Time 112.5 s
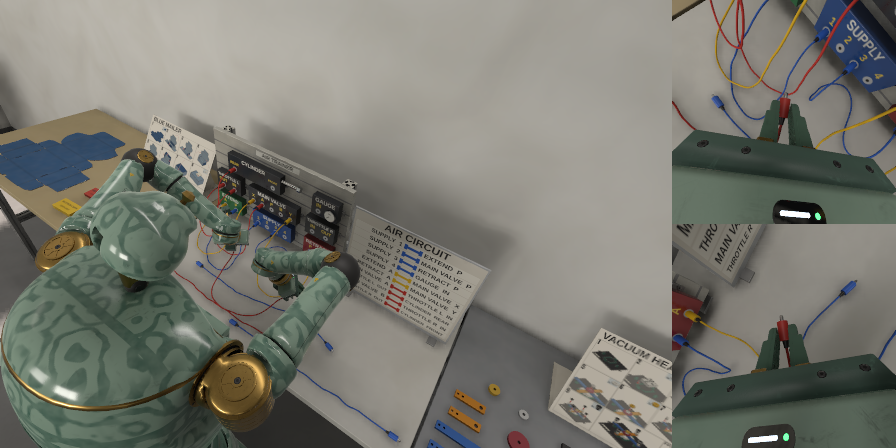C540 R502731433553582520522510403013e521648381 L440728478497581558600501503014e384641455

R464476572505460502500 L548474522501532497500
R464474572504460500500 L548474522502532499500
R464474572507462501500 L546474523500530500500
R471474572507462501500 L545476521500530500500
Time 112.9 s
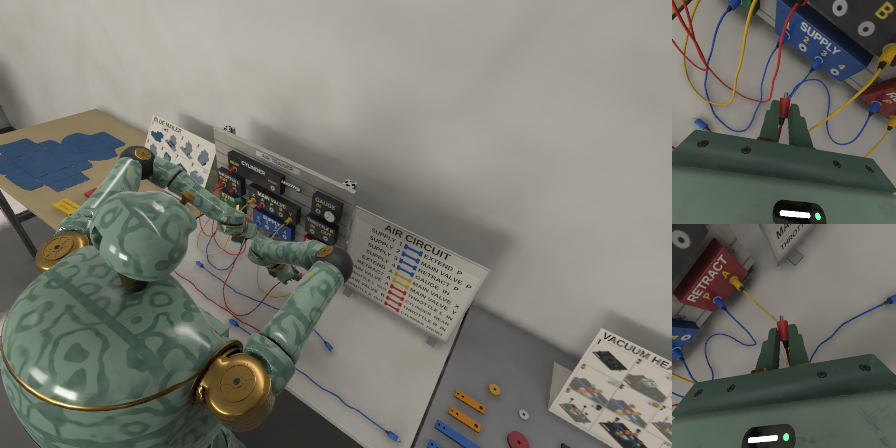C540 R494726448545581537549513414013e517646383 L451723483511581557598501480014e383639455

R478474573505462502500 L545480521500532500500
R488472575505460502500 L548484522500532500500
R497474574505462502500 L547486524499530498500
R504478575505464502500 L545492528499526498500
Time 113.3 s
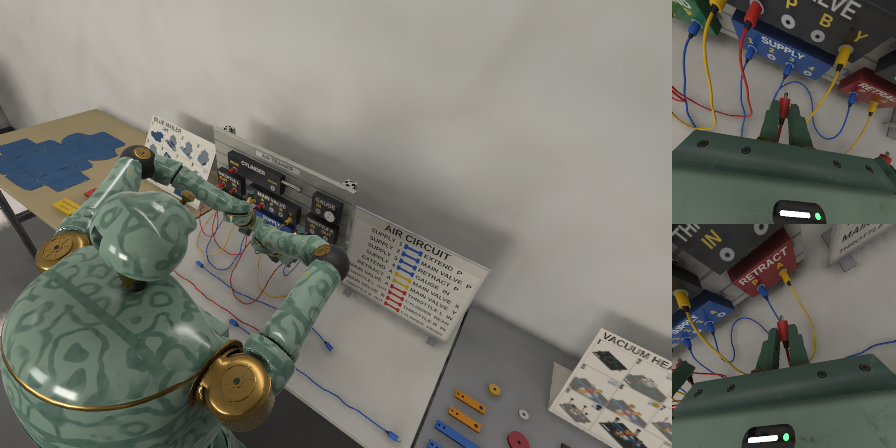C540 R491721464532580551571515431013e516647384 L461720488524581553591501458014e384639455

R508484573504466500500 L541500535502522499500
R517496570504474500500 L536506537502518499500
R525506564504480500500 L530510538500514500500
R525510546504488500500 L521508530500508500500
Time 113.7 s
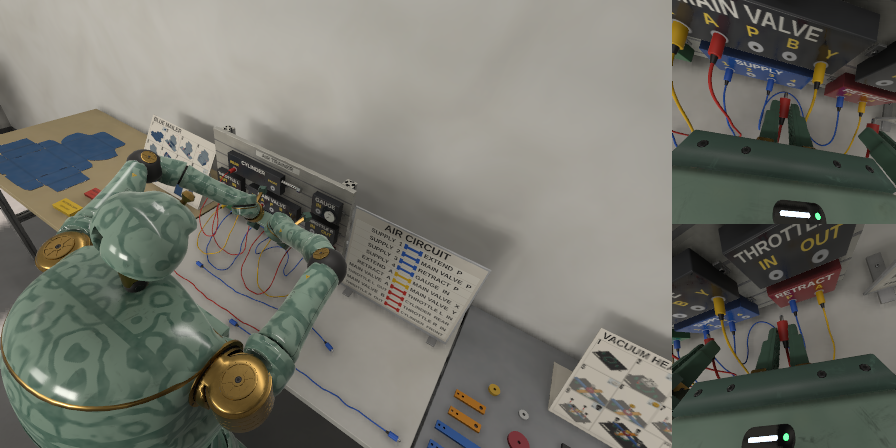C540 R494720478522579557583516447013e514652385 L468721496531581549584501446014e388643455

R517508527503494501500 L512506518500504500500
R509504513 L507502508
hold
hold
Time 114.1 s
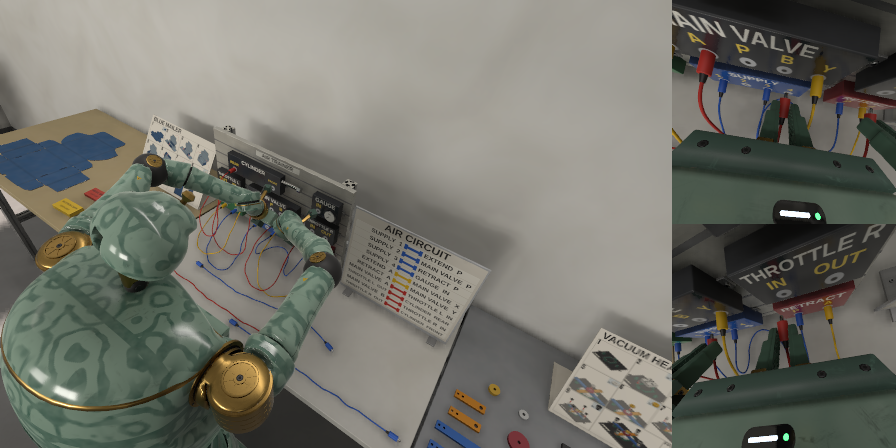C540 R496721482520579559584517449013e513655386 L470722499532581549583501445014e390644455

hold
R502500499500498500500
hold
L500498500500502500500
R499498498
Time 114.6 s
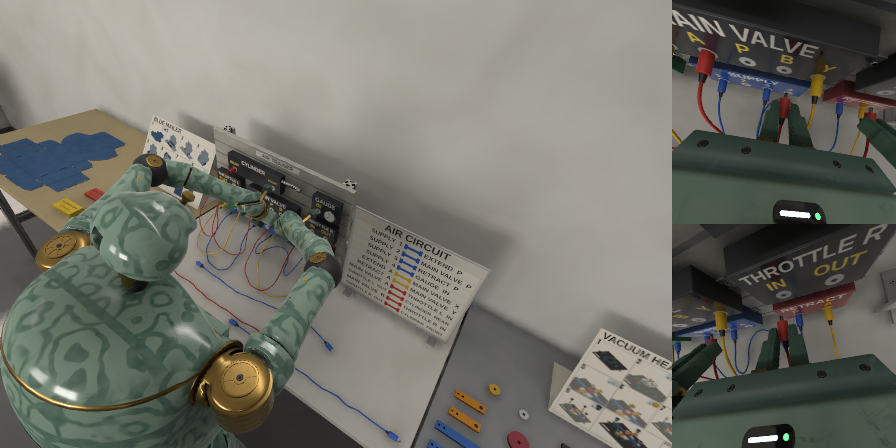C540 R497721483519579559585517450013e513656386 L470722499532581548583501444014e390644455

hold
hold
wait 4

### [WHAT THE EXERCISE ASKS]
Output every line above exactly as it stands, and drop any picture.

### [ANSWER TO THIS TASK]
Time 112.5 s
C540 R502731433553582520522510403013e521648381 L440728478497581558600501503014e384641455

R464476572505460502500 L548474522501532497500
R464474572504460500500 L548474522502532499500
R464474572507462501500 L546474523500530500500
R471474572507462501500 L545476521500530500500
Time 112.9 s
C540 R494726448545581537549513414013e517646383 L451723483511581557598501480014e383639455

R478474573505462502500 L545480521500532500500
R488472575505460502500 L548484522500532500500
R497474574505462502500 L547486524499530498500
R504478575505464502500 L545492528499526498500
Time 113.3 s
C540 R491721464532580551571515431013e516647384 L461720488524581553591501458014e384639455

R508484573504466500500 L541500535502522499500
R517496570504474500500 L536506537502518499500
R525506564504480500500 L530510538500514500500
R525510546504488500500 L521508530500508500500
Time 113.7 s
C540 R494720478522579557583516447013e514652385 L468721496531581549584501446014e388643455

R517508527503494501500 L512506518500504500500
R509504513 L507502508
hold
hold
Time 114.1 s
C540 R496721482520579559584517449013e513655386 L470722499532581549583501445014e390644455

hold
R502500499500498500500
hold
L500498500500502500500
R499498498
Time 114.6 s
C540 R497721483519579559585517450013e513656386 L470722499532581548583501444014e390644455

hold
hold
wait 4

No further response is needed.